COVID-19 Update: The drop in activity, the shape of recovery
Key points
- We have lowered our 2020 global growth outlook to ‑1.8% – the lowest rate on record. Individual country forecasts are similarly reduced: US -3.2%, Eurozone -4.6%, China 2.3% and Japan -5.8%.
- However, we forecast a solid 5.4% global growth rate in 2021 – the fastest since 2010. This would be echoed in individual countries, including the US at 4.0%, Eurozone at 5.2%, China at 8% and Japan at 3.3%.
- Global and most international economies are still likely to see excess supply conditions and a negative output gap persist through the end of 2021, suggesting ongoing disinflationary conditions.
- Our forecasts are predicated on a given assumption for the path of COVID-19. We accept that this path is unknowable and deviation from our assumption would have meaningful effects on the growth outlook.
- As such, we stress the greater reliance on real-time economic data sources to ground our forecasts.
- Future research will consider in more detail additional assumptions on the labour market reaction, policy effectiveness and longer-term ramifications.
As the total number of coronavirus cases approaches 1.5mn and lockdowns extend across many countries, we present our updated thoughts on the virus’s impact on economies worldwide. Over the coming months we will publish a series of notes looking to explain the key aspects of the reaction to the coronavirus, which will determine the shape of overall economic performance. These will include labour market responses, the scale and effectiveness of official policy reaction and the longer-run ramifications of the economic shock, including increased indebtedness. Moreover, these topics are in turn interrelated.
In this paper we outline and explain our latest forecasts. We have reduced our outlook for global growth further to -1.8% – the lowest rate on record dating back to the early 1960s. This forecast involves assumptions on the labour market, policy and broader reactions. As more evidence emerges on these factors over subsequent weeks, we may have to revise our outlook further.

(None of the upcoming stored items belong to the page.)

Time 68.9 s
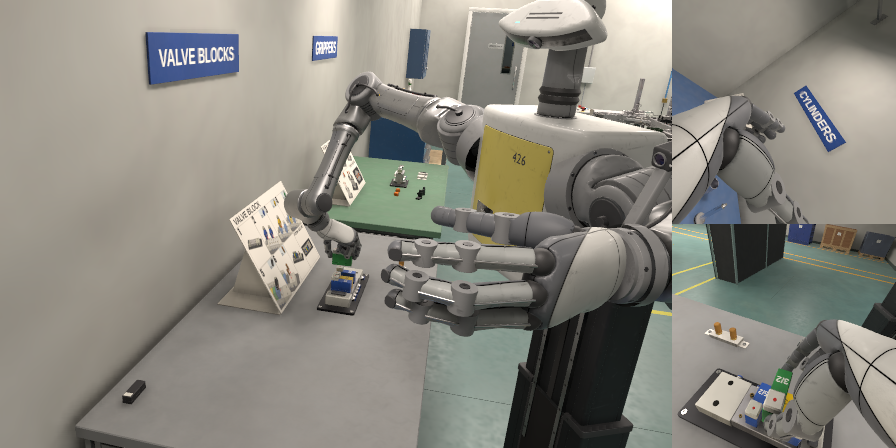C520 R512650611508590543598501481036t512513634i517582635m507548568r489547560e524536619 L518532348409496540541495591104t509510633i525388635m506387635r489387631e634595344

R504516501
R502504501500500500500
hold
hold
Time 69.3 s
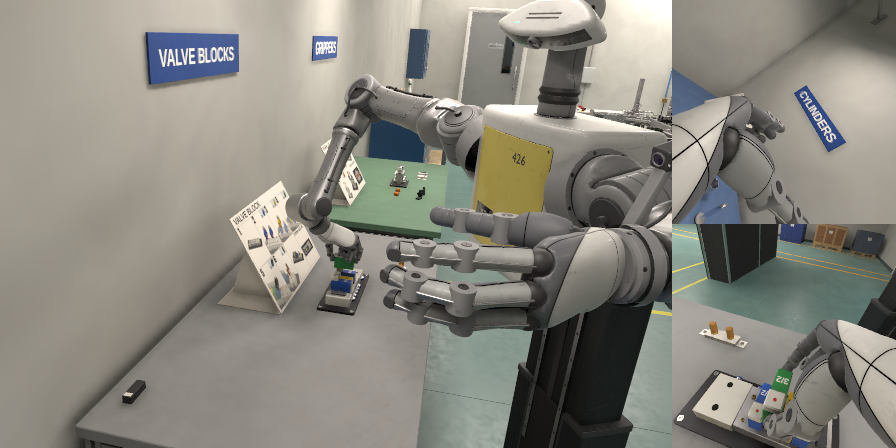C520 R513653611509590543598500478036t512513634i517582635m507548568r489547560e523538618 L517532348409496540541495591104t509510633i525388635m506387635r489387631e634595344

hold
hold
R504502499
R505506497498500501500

We also explain how our ‘forecasts’ are a function of an underlying assumption of how the coronavirus may develop in the future, and the scale and persistence of lockdown measures in individual economies to halt its spread. However, we suggest that this is fundamentally unknowable. Our forecasts should therefore be considered estimates based on a given future scenario for the virus. We explain that our bottom-up approach is a method that has broadly been followed by the OECD1 and France’s Insee2 institute. We also discuss how we will use real-time indicators to verify our forecasts over the coming quarter.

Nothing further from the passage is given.